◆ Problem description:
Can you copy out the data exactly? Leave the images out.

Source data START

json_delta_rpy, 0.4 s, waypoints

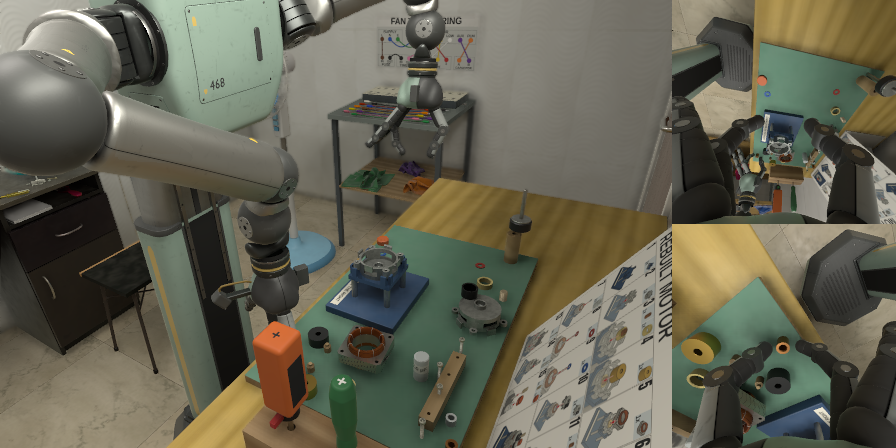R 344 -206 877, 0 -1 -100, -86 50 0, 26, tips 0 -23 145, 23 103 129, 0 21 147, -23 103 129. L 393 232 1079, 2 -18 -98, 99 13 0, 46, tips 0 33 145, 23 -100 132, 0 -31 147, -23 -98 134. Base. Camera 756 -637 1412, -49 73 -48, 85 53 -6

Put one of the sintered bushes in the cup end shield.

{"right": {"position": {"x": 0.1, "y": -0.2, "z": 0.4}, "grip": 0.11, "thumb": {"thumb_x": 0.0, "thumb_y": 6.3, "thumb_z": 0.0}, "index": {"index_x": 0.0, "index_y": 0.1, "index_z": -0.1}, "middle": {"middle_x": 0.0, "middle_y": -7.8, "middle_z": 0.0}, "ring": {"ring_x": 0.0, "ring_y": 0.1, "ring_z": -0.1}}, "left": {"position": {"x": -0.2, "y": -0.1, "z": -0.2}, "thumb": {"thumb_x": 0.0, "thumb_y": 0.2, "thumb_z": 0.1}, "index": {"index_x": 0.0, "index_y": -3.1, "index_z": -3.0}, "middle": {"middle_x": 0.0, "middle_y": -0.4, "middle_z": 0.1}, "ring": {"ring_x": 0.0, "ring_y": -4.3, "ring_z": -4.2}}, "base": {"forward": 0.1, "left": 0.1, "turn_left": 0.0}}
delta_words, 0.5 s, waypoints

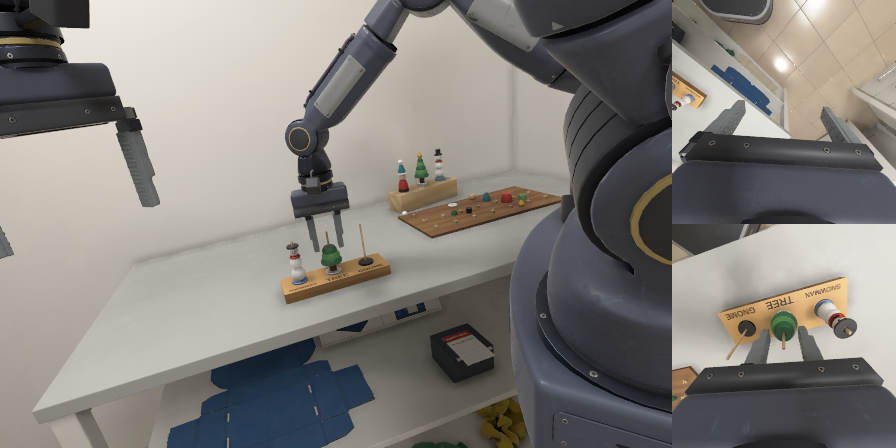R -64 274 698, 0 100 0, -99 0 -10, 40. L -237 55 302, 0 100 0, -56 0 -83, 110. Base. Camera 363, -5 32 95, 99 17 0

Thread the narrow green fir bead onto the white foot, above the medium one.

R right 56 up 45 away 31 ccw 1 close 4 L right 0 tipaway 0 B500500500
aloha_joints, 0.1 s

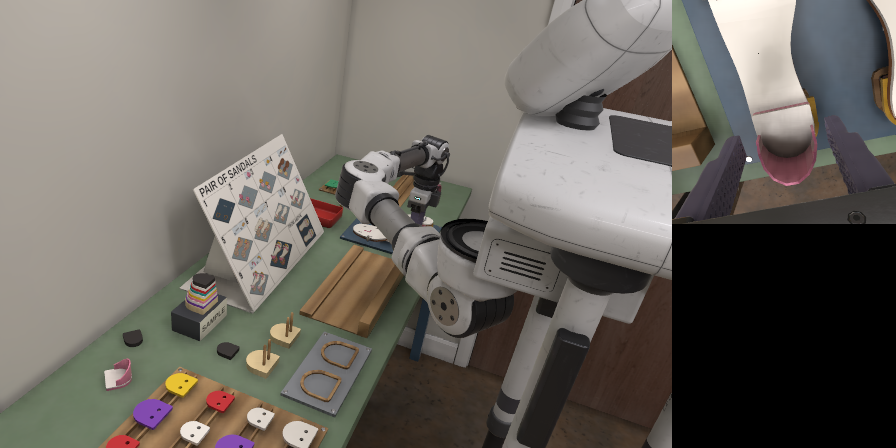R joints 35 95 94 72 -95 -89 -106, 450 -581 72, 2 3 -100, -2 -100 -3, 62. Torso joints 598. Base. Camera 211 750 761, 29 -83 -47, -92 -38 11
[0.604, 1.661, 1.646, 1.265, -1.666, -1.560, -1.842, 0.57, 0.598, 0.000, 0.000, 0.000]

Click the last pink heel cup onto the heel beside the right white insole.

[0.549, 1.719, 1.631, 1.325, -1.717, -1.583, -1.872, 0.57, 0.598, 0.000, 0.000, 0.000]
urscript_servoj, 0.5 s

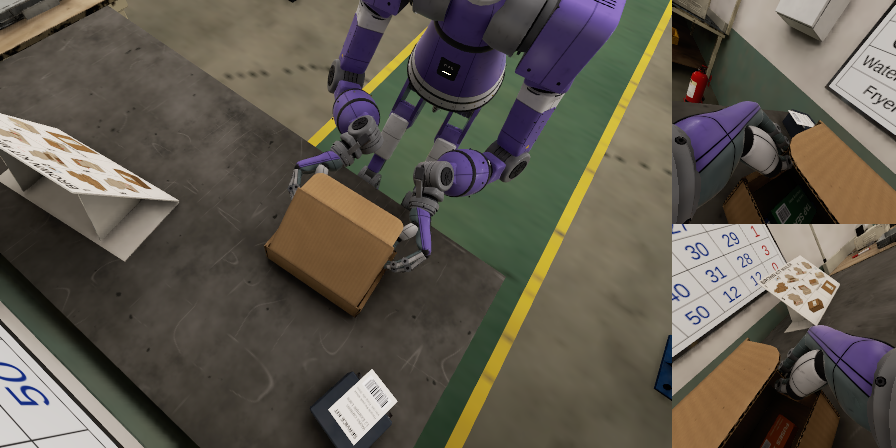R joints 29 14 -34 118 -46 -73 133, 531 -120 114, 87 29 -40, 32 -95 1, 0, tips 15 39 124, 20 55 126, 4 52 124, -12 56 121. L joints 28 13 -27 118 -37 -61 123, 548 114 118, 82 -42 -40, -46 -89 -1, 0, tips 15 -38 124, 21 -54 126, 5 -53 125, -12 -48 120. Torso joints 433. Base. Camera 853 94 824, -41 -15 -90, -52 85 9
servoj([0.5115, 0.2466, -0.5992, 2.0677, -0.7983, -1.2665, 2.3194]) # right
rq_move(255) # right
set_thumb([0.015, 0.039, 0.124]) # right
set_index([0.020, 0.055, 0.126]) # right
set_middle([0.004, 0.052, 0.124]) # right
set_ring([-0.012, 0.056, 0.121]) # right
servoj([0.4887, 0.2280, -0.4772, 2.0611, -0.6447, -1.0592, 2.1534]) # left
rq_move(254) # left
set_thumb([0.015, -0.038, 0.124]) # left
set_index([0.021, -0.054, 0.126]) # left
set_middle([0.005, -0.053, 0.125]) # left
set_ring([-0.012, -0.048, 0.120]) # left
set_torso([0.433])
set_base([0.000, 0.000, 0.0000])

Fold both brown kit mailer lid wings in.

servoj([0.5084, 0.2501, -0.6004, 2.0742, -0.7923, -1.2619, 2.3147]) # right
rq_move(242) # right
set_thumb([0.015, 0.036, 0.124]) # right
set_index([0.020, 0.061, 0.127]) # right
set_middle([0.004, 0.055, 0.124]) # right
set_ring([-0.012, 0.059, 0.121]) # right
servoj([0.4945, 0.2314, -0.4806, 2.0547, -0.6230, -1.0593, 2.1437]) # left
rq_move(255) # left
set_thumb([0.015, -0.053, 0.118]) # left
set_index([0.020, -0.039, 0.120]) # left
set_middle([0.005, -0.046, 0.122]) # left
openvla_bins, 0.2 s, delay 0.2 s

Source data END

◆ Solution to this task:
json_delta_rpy, 0.4 s, waypoints

R 344 -206 877, 0 -1 -100, -86 50 0, 26, tips 0 -23 145, 23 103 129, 0 21 147, -23 103 129. L 393 232 1079, 2 -18 -98, 99 13 0, 46, tips 0 33 145, 23 -100 132, 0 -31 147, -23 -98 134. Base. Camera 756 -637 1412, -49 73 -48, 85 53 -6

Put one of the sintered bushes in the cup end shield.

{"right": {"position": {"x": 0.1, "y": -0.2, "z": 0.4}, "grip": 0.11, "thumb": {"thumb_x": 0.0, "thumb_y": 6.3, "thumb_z": 0.0}, "index": {"index_x": 0.0, "index_y": 0.1, "index_z": -0.1}, "middle": {"middle_x": 0.0, "middle_y": -7.8, "middle_z": 0.0}, "ring": {"ring_x": 0.0, "ring_y": 0.1, "ring_z": -0.1}}, "left": {"position": {"x": -0.2, "y": -0.1, "z": -0.2}, "thumb": {"thumb_x": 0.0, "thumb_y": 0.2, "thumb_z": 0.1}, "index": {"index_x": 0.0, "index_y": -3.1, "index_z": -3.0}, "middle": {"middle_x": 0.0, "middle_y": -0.4, "middle_z": 0.1}, "ring": {"ring_x": 0.0, "ring_y": -4.3, "ring_z": -4.2}}, "base": {"forward": 0.1, "left": 0.1, "turn_left": 0.0}}
delta_words, 0.5 s, waypoints

R -64 274 698, 0 100 0, -99 0 -10, 40. L -237 55 302, 0 100 0, -56 0 -83, 110. Base. Camera 363, -5 32 95, 99 17 0

Thread the narrow green fir bead onto the white foot, above the medium one.

R right 56 up 45 away 31 ccw 1 close 4 L right 0 tipaway 0 B500500500
aloha_joints, 0.1 s

R joints 35 95 94 72 -95 -89 -106, 450 -581 72, 2 3 -100, -2 -100 -3, 62. Torso joints 598. Base. Camera 211 750 761, 29 -83 -47, -92 -38 11
[0.604, 1.661, 1.646, 1.265, -1.666, -1.560, -1.842, 0.57, 0.598, 0.000, 0.000, 0.000]

Click the last pink heel cup onto the heel beside the right white insole.

[0.549, 1.719, 1.631, 1.325, -1.717, -1.583, -1.872, 0.57, 0.598, 0.000, 0.000, 0.000]
urscript_servoj, 0.5 s

R joints 29 14 -34 118 -46 -73 133, 531 -120 114, 87 29 -40, 32 -95 1, 0, tips 15 39 124, 20 55 126, 4 52 124, -12 56 121. L joints 28 13 -27 118 -37 -61 123, 548 114 118, 82 -42 -40, -46 -89 -1, 0, tips 15 -38 124, 21 -54 126, 5 -53 125, -12 -48 120. Torso joints 433. Base. Camera 853 94 824, -41 -15 -90, -52 85 9
servoj([0.5115, 0.2466, -0.5992, 2.0677, -0.7983, -1.2665, 2.3194]) # right
rq_move(255) # right
set_thumb([0.015, 0.039, 0.124]) # right
set_index([0.020, 0.055, 0.126]) # right
set_middle([0.004, 0.052, 0.124]) # right
set_ring([-0.012, 0.056, 0.121]) # right
servoj([0.4887, 0.2280, -0.4772, 2.0611, -0.6447, -1.0592, 2.1534]) # left
rq_move(254) # left
set_thumb([0.015, -0.038, 0.124]) # left
set_index([0.021, -0.054, 0.126]) # left
set_middle([0.005, -0.053, 0.125]) # left
set_ring([-0.012, -0.048, 0.120]) # left
set_torso([0.433])
set_base([0.000, 0.000, 0.0000])

Fold both brown kit mailer lid wings in.

servoj([0.5084, 0.2501, -0.6004, 2.0742, -0.7923, -1.2619, 2.3147]) # right
rq_move(242) # right
set_thumb([0.015, 0.036, 0.124]) # right
set_index([0.020, 0.061, 0.127]) # right
set_middle([0.004, 0.055, 0.124]) # right
set_ring([-0.012, 0.059, 0.121]) # right
servoj([0.4945, 0.2314, -0.4806, 2.0547, -0.6230, -1.0593, 2.1437]) # left
rq_move(255) # left
set_thumb([0.015, -0.053, 0.118]) # left
set_index([0.020, -0.039, 0.120]) # left
set_middle([0.005, -0.046, 0.122]) # left
openvla_bins, 0.2 s, delay 0.2 s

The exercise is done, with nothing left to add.